Because I'm giving away ebooks, you'll have this nice chunk of escapist fiction loaded in your device of choice in plenty of time to settle your turkey-related ruffled feathers!
Readers in the UK and Canada, please note: your day will come. Keep an eye on the Giveaways page for a December event that's just for you!
As excited as I am to have found BookLikes, this isn't the best time for me to be starting out. NaNoWriMo is nearly here. That means that all my writing time will be syphoned off to the chosen project and most of my usual reading time will be redirected to frenetic writing.

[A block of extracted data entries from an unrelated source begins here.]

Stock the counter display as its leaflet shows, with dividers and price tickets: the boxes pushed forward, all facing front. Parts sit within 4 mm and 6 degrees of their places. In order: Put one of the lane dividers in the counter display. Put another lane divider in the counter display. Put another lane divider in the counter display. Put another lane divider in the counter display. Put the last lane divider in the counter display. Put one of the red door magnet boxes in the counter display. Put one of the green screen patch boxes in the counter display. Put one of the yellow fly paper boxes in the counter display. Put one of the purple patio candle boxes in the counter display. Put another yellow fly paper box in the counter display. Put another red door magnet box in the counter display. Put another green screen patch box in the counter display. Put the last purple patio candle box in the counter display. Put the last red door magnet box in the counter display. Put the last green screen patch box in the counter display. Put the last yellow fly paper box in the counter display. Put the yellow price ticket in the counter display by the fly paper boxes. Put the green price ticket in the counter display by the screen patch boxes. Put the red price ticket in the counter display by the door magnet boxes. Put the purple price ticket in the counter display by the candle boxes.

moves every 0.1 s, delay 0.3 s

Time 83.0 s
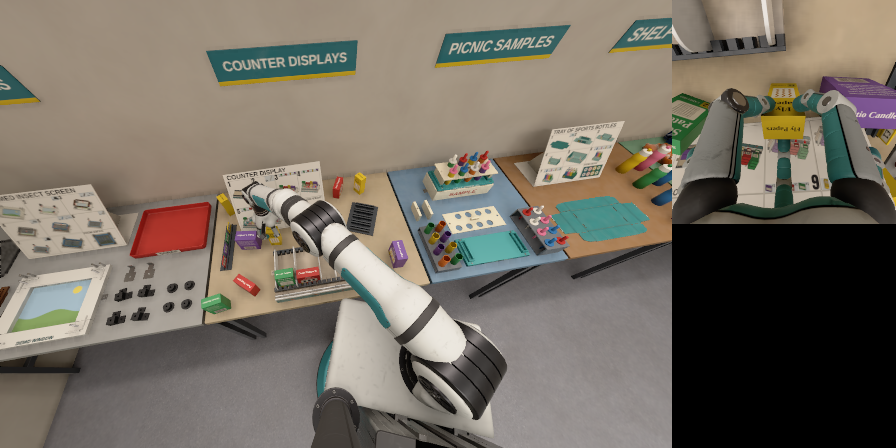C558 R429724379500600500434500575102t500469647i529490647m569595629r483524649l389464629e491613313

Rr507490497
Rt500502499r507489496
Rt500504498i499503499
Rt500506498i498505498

If I read at all in November, it'll be to clear my project sufficiently from my brain that I can catch some sleep (if you've ever done NaNo, you know that's a major feat!). For this purpose, I've got Peter Ackroyd's Foundation ready to hand. Ackroyd isn't a remotely soporific writer; on the contrary, I've always found him strikingly readable. I selected Foundation off the to-read tower because it's the kind of history that can be comfortably read in bits. Equally important: it stops with the end of the War of the Roses, meaning it will come nowhere near near the dystopian future NYC that I'm noodling with for this year's NaNo.
I imagine I'll be stocking my shelves whenever I need a five-minute walk-away refresh from my narrative duties, but this debut post is likely to be my last for quite a while. Once NaNo is over, I look forward to exploring BookLikes, meeting the community, and rambling on about books!